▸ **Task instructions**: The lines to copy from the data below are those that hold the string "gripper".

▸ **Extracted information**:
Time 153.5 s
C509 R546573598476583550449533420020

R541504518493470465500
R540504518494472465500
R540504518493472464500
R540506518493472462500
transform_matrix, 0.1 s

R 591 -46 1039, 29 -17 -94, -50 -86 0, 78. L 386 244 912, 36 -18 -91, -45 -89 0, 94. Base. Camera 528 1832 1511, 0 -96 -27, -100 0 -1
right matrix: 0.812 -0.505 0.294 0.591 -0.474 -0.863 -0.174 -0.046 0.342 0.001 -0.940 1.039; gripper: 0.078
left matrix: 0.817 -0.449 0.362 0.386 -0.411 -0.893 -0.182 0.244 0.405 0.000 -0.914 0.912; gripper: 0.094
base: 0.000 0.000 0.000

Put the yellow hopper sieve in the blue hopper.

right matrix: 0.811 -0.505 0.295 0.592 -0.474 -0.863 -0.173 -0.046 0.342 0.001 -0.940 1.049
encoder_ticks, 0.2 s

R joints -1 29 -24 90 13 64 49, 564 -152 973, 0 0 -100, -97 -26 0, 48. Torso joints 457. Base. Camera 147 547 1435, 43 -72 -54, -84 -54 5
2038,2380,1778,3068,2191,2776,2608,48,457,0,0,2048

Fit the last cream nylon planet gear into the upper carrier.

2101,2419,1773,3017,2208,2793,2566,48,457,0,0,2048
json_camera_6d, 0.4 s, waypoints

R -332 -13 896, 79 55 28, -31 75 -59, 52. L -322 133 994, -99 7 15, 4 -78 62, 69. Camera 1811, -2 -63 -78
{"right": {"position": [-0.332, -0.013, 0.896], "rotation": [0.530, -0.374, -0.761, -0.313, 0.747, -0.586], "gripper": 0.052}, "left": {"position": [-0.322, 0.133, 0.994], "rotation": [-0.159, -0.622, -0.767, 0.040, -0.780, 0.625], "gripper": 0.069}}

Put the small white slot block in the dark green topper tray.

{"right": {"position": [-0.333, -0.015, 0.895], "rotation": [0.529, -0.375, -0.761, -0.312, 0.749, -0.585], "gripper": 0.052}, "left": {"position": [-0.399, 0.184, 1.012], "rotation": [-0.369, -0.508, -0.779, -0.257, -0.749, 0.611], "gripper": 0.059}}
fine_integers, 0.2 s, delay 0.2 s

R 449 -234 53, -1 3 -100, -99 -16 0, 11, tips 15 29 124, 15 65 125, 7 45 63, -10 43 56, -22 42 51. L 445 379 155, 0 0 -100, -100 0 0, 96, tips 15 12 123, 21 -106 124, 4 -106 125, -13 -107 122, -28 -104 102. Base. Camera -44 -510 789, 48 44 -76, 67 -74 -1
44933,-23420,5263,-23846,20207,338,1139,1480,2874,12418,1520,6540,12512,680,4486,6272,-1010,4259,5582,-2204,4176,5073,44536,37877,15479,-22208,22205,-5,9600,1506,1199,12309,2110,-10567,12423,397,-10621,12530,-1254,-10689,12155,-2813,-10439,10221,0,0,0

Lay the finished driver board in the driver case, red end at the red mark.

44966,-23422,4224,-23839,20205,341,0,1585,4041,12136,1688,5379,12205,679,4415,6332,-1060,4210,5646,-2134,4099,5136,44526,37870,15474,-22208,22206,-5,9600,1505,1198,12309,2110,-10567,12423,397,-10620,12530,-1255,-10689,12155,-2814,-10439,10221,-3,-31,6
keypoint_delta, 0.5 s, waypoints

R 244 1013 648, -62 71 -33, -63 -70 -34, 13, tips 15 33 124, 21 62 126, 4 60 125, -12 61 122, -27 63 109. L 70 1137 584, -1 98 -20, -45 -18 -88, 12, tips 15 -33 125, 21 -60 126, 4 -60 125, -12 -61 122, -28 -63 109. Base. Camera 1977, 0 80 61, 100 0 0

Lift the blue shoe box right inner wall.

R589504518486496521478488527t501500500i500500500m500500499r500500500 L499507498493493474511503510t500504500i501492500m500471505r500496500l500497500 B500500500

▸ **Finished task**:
right matrix: 0.812 -0.505 0.294 0.591 -0.474 -0.863 -0.174 -0.046 0.342 0.001 -0.940 1.039; gripper: 0.078
left matrix: 0.817 -0.449 0.362 0.386 -0.411 -0.893 -0.182 0.244 0.405 0.000 -0.914 0.912; gripper: 0.094
{"right": {"position": [-0.332, -0.013, 0.896], "rotation": [0.530, -0.374, -0.761, -0.313, 0.747, -0.586], "gripper": 0.052}, "left": {"position": [-0.322, 0.133, 0.994], "rotation": [-0.159, -0.622, -0.767, 0.040, -0.780, 0.625], "gripper": 0.069}}
{"right": {"position": [-0.333, -0.015, 0.895], "rotation": [0.529, -0.375, -0.761, -0.312, 0.749, -0.585], "gripper": 0.052}, "left": {"position": [-0.399, 0.184, 1.012], "rotation": [-0.369, -0.508, -0.779, -0.257, -0.749, 0.611], "gripper": 0.059}}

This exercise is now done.